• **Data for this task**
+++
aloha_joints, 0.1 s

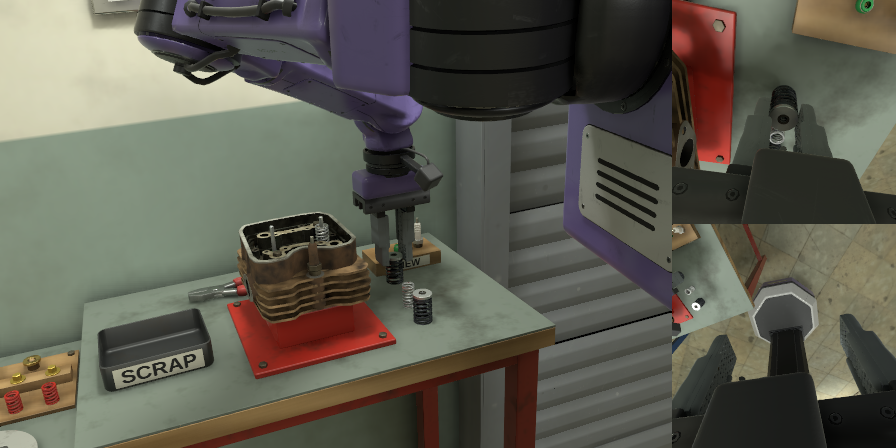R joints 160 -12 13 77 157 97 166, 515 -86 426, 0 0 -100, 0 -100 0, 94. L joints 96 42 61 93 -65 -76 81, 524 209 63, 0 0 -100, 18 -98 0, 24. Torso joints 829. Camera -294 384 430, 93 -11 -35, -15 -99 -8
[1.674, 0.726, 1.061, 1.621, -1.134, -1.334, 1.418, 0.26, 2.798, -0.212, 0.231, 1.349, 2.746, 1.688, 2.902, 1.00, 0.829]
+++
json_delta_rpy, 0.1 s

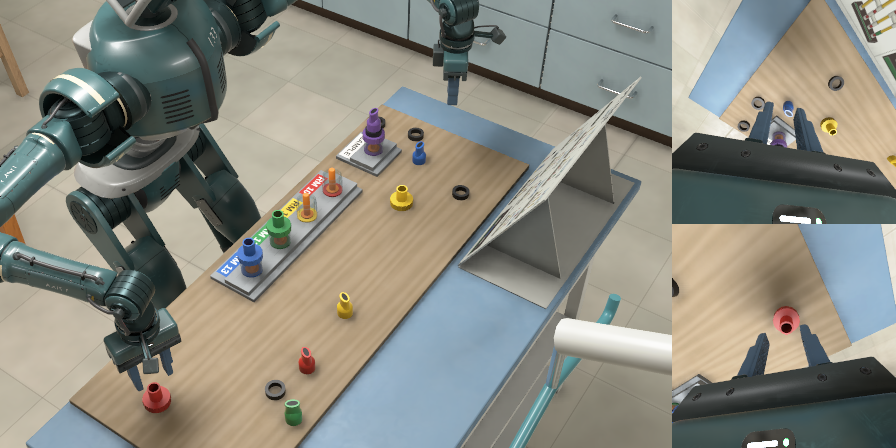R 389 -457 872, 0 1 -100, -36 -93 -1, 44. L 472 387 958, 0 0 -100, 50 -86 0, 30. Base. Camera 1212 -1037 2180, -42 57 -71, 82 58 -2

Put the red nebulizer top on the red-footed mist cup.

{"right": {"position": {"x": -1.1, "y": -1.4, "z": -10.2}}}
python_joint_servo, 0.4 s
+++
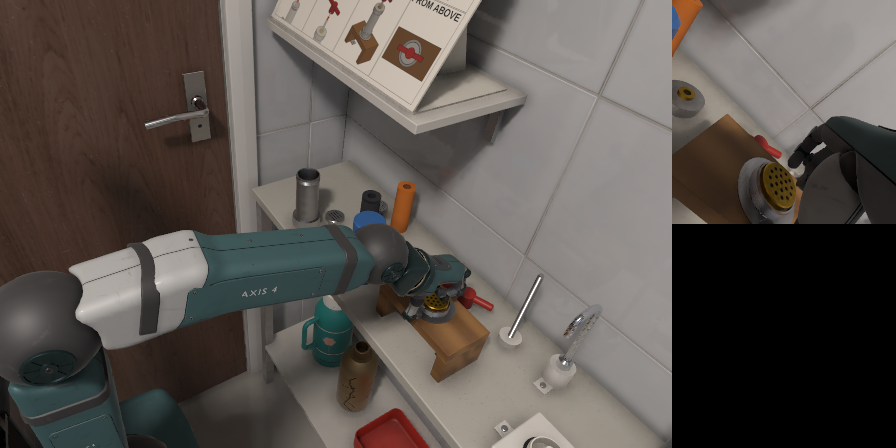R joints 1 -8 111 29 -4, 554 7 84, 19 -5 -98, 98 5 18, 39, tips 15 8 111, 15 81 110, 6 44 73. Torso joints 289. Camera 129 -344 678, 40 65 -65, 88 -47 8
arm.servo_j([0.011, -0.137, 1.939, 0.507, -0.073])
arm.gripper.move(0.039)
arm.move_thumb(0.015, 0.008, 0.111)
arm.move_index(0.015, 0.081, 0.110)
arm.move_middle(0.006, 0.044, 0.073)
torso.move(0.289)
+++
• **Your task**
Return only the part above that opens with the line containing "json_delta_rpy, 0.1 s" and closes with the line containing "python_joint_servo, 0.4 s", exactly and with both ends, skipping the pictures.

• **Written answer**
json_delta_rpy, 0.1 s

R 389 -457 872, 0 1 -100, -36 -93 -1, 44. L 472 387 958, 0 0 -100, 50 -86 0, 30. Base. Camera 1212 -1037 2180, -42 57 -71, 82 58 -2

Put the red nebulizer top on the red-footed mist cup.

{"right": {"position": {"x": -1.1, "y": -1.4, "z": -10.2}}}
python_joint_servo, 0.4 s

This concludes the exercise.